Mortensen’s wife (Trin Miller), who has been away from the family, hospitalized for bipolar disorder, is seen only in dreams, flashbacks, and photos. It’s enjoyable the way Matthew Ross’s screenplay and direction try to denaturalize ordinary American life as it’s lived in the suburbs, but nothing everyone hasn’t thought a million times before. To provide mainstream balance, Ross tempers Mortensen’s nobility by presenting him as a danger to his family, a radical who hasn’t really thought things through.
What becomes the most interesting thing about Captain Fantastic by the end is the absence of Mrs. Fantastic, his wife and the mother of all these kids. She gets two funerals in the film, one traditional, at the insistence of her wealthy parents, and one presided over by Mortensen after he and the kids dig her up and cremate her. They flush her ashes down a toilet (her idea) then hold an oceanside ceremony at which they group-sing her favorite song, “Sweet Child O’ Mine,” a music choice that constitutes a shock ending if ever there was one. In the film’s coda, a newly responsible Mortensen has become both mother and father to his brood, emancipated into domesticity on a chicken farm.
Nocturnal Animals
The first truly Trumpist film of its era, this disgusting and absurd neo-noir, by the fashion designer Tom Ford, flaunts its malice and misogyny, presenting them as criticism of the art world and its hangers-on. Ford cribs from David Lynch, Stanley Kubrick, and Sam Peckinpah as if no one has ever seen films by any of them before and he’s doing the audience a favor. A notorious recovering Botox addict, he inserts a meaningless close-up of a society lady’s surgically altered face into a conversation, just to drive home how much better he is than the people who have made him rich. The obese nude women presented as art objects in the film’s opening gallery scenes are used as props and dismissed, a bunch of performers duped into freak-show self-empowerment.

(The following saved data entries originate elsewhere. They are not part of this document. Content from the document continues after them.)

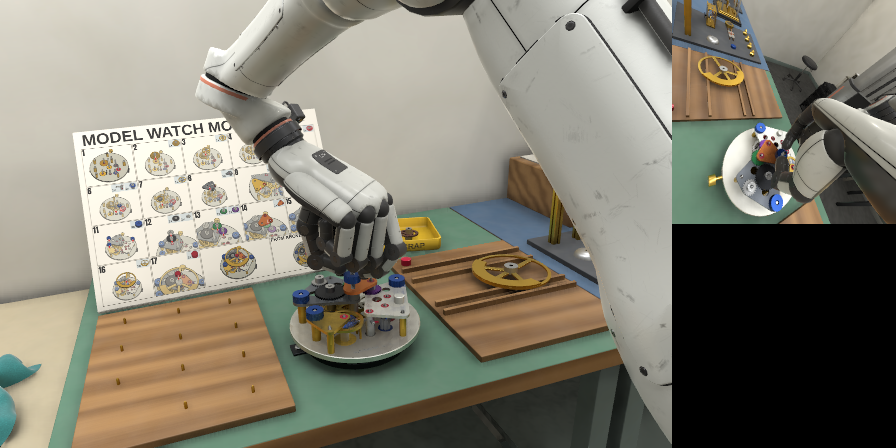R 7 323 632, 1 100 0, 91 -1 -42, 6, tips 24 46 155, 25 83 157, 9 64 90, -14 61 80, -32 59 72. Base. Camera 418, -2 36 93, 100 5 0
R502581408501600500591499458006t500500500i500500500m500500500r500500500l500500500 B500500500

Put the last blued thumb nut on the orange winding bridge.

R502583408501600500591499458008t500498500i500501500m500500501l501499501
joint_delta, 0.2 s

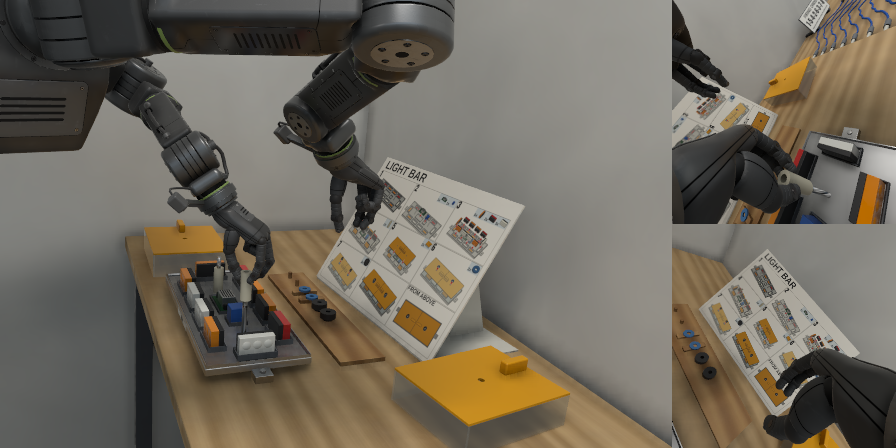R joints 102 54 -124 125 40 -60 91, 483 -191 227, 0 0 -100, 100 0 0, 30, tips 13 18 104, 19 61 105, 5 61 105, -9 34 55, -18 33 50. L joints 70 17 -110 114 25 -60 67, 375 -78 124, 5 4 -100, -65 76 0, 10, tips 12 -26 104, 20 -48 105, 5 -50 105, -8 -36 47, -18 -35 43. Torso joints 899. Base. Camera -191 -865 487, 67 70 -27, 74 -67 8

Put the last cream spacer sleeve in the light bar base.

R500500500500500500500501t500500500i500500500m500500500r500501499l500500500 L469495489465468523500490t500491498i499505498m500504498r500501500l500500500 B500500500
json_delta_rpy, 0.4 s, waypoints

Since most of the film is concerned with brutal rape and murder, Ford’s animosity to Amy Adams’s character in Nocturnal Animals is all the more repellent when the film flirts with exposing her as a rape victim in the story within the story. Instead, we learn she just broke Jake Gyllenhaal’s heart when she aborted their child while having an affair with another man. The tables have turned, however, and now Adams’s new husband is cheating on her. This handsome, empty-souled dimwit (Armie Hammer) gets off the hook pretty easy here compared to everyone else. Gyllenhaal, a sad-sack novelist, needles Adams by sending her galleys of his new book, a spiteful tome Ford seems to think redeems him as an artist and a man. “Who are the real animals?” Ford asks, which is a stupid question that probably occurred to him at a dinner party like the one in the film. The lengthy sub-Antonioni ending makes Amy Adams pathetic and unattractive despite the rich trappings of her wardrobe and makeup (more irony), while Aaron Taylor-Johnson, as the main hillbilly rapist, has a perfect haircut throughout the film. The difference exposes Ford’s sympathies, if you can call them that.